Jamie Ferrill
100 Hours in Kabul - Multinational non-combatant evacuation operations (NEOs): Lessons learned from the drawdown in Afghanistan (with Tim Lannan and Christian Leuprecht)
This project analyses multinational non-combatant evacuation operations (NEOs), drawing on NATO's role in the drawdown in Afghanistan as a critical case study. The aim is to compare the principles of NEOs against how the final days of the Afghanistan mission unfolded, and how to ensure future NEOs are better able to deliver on assurances and expectations.
The first phase of the project offers critical insight into the consequences for the Afghan NEO of the political jostling that took place. The second phase systematically compares multinational to national NEOs.

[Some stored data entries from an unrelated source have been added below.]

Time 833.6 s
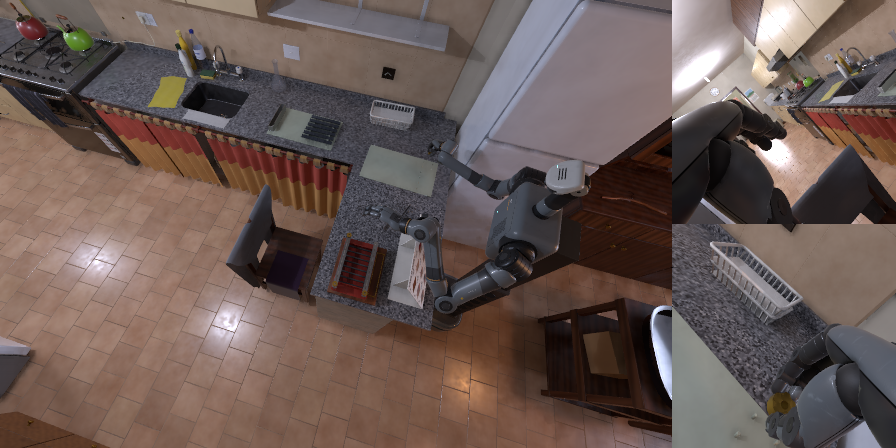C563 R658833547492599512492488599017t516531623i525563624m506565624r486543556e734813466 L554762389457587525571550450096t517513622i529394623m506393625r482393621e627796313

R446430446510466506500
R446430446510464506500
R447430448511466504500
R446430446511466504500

The project will make a significant contribution to the relatively marginal scholarly literature on NEOs in general, and the even smaller literature on multinational NEOs, while offering a strategic and humanitarian critique of the predominantly instrumental and operational approach to the Afghan NEO that mirrors the difficulties of multinational operations that bedevilled the Afghanistan mission over 20 years. NATO’s civilian and military expertise plays an outsized role in preserving the international rules-based order by ensuring regional peace and stability. This project’s critical reflection on the Afghanistan NEO will inform strategic and operational decision-making, planning, and logistics for current and future international security and stability operations around the globe.
Biography
Dr Jamie Ferrill is the Discipline Lead of Financial Crime Studies and Lecturer in the same at the Australian Graduate School of Policing and Security, Charles Sturt University. She is the co-Editor-in-Chief of Salus Journal. Jamie holds a PhD in Organizational Behaviour from Loughborough University (UK), a Masters in Homeland Security Leadership from the University of Connecticut, and a Bachelors in Criminal Justice from Mount Royal University (Canada). A political sociologist, Jamie’s research focuses on the role of human actors and ideology in organisational processes, as well as in transnational cooperation and collaboration within the purview of threats to national and economic security. Jamie has nearly a decade of law enforcement experience, having worked for the Canadian federal government prior to commencing an academic career.